The variety and stupidity of certain deductions seem like something written by the Marx Brothers. Body builders can deduct body oil; actors and actresses can deduct cosmetic surgery. A professional stripper was allowed deductions for breast implants on the grounds that it increased her tips. (That was not meant as a pun.) If you have a “guard dog,” you can deduct food, grooming, and training. (My dog is very good at guarding us against rabbits.) 

Tax courts have ruled that businesses can deduct beer used at company functions; other courts have ruled that gym memberships can be deducted if you use the gym for a diagnosed medical condition. So, I’m going to get fat while drinking beer at my business event, deduct that, and then deduct the gym membership I need for my beer gut. If this sounds ludicrous, I’ve proved my point. 
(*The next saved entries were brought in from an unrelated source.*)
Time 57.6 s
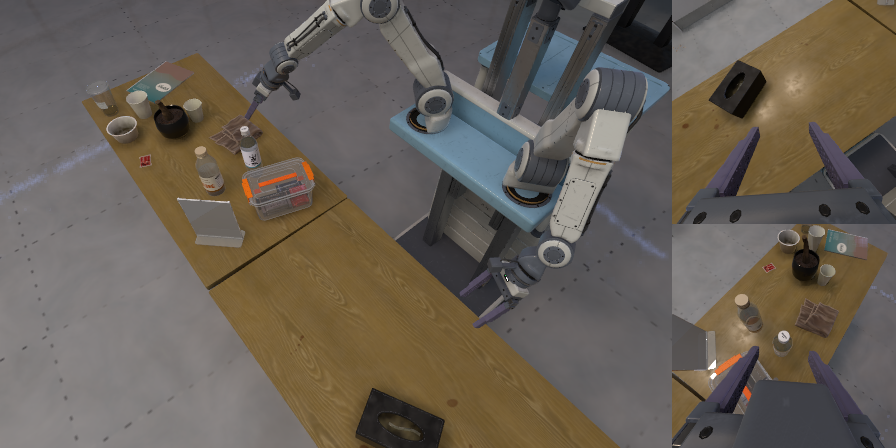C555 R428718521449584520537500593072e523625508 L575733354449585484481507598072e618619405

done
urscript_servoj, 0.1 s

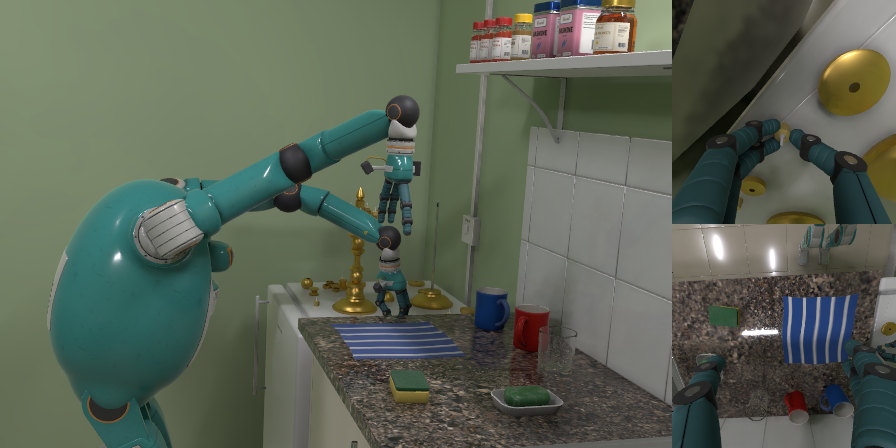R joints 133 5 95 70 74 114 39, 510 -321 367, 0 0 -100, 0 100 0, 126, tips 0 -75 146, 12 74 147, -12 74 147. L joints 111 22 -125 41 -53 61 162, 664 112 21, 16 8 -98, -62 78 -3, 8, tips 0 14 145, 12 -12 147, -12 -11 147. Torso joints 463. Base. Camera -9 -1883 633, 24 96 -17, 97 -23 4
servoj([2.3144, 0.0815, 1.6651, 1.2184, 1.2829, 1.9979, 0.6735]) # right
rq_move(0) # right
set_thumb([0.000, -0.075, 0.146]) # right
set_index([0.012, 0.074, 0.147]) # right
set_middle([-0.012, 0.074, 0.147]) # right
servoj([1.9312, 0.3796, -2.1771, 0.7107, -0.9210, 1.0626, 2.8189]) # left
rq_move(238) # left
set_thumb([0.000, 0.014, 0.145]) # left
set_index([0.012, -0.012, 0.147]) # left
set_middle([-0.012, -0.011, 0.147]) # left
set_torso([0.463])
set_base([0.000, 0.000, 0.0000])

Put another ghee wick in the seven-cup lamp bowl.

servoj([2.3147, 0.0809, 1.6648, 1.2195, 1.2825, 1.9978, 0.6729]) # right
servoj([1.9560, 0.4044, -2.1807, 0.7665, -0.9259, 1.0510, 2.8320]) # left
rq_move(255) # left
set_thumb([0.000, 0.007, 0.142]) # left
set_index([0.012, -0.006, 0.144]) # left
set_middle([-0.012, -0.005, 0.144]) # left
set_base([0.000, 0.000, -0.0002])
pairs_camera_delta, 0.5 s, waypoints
In relation to the tax system, we have become the frog which slowly dies as the water it is in comes to a boil because it has become inured to its environment. We have become so accustomed to paying our taxes and just wanting to get the nuisance over with that we don’t question the morality of it. The monstrosity of the system has numbed us into compliance.     In relation to the tax system, we have become the frog which slowly dies as the water it is in comes to a boil.Tweet This

And that’s how they want it. Those who take our money refuse any accountability. How else can you explain the current national debt of nearly 35 and a half trillion dollars. (I couldn’t even explain what a trillion dollars is.) Where is the justice in a system that has long since abandoned responsibility? I don’t understand the justice of paying more because I make more. I won’t receive any more of the common good. 

Then there is the bait and switch of Social Security taxes where the government forcibly takes the money from you now, promising to pay you back later (if you’re alive), with less return than if you had invested it yourself, and with less worth than when they collected it. Please explain the justice of that. 

If the USCCB wanted to do some real work with social justice, they could start with the tax code. Meanwhile, I have a few suggestions. Every year I would lock each member of congress in a room for forty-eight hours, give him a copy of the tax code, and make him do his own taxes. I would then subject him to the audit of an accountant chosen by the members of his opposing political party. Any discrepancy would be subject to a one thousand percent penalty, and I would make the results public. 

I would require any increase in taxes to be voted on entirely separate from anything else. No attachments, no riders, no public projects; just a straight up or down “Do you approve of increasing my taxes?” I would also require anyone proposing an increase to explain in ten minutes or less, using words of no more than two syllables, how that increase is to be used for the common good. 

I have a suspicion that when our Lord said, “Render unto God what is God’s, and unto Caesar what is Caesar’s,” He wasn’t posing some grand moral question for theologians to debate; He was just saying even He couldn’t figure out taxes.